Huge Monetary Risk
Earlier today I posed a Q&A what if on QE: What Would Happen to Inflation If the Fed Announced $40 Trillion a Month in QE?
My conclusion was not even a further quadrillion in M1 via QE would matter.
I just added a couple of paragraphs to the post that are themselves worthy of a monetary spotlight update.
Please recall my August 18, 2020 post Bond Bull Lacy Hunt Warns of a Huge Monetary Risk (emphasis mine).
LH: When the Fed initiated QE1, QE2 and QE3, folks said those policies were very inflationary. There is a liquidity effect of what the Fed is doing, and the liquidity effect can be very powerful over the short term. But ultimately the increase in the money supply did not follow through after the rounds of Fed purchases of government securities because the banks couldn’t utilize the reserves
LH: The great risk is that we become dissatisfied with the way things are, and either de jure or de facto, the Federal Reserve’s liabilities are made legal tender. The Federal Reserve as it’s constituted today can lend but it cannot spend. Now, they’ve done some things that are different from what the Federal Reserve Act said under the exigent circumstances clauses, but so far they’re lending.
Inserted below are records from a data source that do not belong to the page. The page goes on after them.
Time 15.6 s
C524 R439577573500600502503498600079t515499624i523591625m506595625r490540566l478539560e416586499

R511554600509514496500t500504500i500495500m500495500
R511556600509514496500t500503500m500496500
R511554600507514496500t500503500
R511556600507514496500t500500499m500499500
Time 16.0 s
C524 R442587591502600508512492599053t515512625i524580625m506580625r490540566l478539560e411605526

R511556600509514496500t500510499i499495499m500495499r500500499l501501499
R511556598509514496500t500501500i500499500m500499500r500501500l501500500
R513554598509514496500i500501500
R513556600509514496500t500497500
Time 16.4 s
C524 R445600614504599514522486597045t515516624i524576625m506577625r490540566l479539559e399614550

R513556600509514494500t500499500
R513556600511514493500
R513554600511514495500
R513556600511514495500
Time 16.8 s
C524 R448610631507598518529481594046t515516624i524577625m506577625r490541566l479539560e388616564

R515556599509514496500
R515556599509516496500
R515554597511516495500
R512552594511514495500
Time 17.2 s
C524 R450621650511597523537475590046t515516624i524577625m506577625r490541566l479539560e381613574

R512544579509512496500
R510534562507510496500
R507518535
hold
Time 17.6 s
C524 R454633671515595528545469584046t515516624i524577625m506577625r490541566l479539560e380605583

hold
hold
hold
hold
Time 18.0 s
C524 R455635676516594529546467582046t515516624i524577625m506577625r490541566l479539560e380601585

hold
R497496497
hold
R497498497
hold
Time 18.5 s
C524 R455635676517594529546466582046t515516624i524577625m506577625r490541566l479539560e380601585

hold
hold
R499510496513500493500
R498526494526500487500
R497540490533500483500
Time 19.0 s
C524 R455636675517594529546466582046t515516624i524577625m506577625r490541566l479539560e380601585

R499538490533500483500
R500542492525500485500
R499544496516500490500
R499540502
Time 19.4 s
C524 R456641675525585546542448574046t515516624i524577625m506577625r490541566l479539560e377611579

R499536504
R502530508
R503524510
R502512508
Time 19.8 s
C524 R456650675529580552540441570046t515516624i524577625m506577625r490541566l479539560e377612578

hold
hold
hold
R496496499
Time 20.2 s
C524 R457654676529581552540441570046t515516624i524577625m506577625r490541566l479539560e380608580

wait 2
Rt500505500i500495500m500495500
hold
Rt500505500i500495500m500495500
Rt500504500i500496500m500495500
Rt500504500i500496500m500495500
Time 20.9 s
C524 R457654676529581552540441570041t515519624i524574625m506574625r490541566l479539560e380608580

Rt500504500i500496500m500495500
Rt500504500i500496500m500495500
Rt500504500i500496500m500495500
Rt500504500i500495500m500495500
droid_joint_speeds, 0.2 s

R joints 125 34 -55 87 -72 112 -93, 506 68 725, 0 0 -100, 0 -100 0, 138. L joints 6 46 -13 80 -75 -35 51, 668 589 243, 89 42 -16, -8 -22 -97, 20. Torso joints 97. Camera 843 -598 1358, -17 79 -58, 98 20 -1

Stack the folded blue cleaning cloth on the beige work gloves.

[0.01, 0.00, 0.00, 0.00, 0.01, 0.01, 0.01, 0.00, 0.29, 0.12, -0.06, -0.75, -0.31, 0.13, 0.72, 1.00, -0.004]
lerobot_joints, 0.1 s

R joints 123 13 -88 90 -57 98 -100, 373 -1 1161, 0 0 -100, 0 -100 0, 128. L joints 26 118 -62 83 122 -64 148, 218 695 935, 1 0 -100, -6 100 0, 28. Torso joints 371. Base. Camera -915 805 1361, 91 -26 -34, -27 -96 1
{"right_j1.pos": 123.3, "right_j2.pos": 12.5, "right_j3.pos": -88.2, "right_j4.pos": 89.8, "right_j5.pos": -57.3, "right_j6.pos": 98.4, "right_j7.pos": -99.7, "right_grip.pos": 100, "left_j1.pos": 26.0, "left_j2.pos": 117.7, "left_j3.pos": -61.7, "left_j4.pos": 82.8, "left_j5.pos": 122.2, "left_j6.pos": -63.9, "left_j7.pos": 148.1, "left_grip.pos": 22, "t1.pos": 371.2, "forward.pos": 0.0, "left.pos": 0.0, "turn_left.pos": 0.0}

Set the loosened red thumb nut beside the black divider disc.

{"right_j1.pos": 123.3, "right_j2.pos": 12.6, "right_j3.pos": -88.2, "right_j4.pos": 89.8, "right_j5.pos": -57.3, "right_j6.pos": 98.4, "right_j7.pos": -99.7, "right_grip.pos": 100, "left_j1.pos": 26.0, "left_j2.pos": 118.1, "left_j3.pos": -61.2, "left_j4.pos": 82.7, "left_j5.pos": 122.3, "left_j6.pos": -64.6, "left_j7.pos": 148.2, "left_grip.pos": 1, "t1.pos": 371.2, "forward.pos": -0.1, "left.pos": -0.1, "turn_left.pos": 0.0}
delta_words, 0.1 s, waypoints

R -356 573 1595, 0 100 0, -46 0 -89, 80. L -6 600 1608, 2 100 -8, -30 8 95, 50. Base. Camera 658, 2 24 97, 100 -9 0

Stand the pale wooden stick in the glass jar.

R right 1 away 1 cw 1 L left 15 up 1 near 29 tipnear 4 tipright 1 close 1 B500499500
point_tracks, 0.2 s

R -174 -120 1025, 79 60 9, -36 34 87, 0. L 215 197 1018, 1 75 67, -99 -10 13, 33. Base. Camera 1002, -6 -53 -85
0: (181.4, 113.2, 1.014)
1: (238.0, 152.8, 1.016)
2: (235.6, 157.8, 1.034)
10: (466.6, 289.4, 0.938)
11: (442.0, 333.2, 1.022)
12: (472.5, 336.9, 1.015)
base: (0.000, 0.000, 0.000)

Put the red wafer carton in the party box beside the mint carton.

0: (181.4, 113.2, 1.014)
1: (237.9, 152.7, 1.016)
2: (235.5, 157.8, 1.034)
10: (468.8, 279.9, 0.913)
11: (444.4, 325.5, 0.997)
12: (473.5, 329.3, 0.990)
LH: There are folks who want to make the Fed’s liabilities legal tender. Now, if that happens, then the inflation rate would take off. However, in very short order, everyone would be totally miserable because no one would want to hold money. You would trigger Gresham’s Law — people would only want to hold commodities they can consume and commodities that can be traded for others.
Statistical Mirage
Please read the rest of the above interview because it's very pertinent to the discussion.
Note that the QE related M1 deposits are not legal tender. They cannot be spent or lent. Thus, they are not really money in the first place.
To make sense of the hockey stick M1, one needs to subtract the Fed's balance sheet.
Helicopter Drop?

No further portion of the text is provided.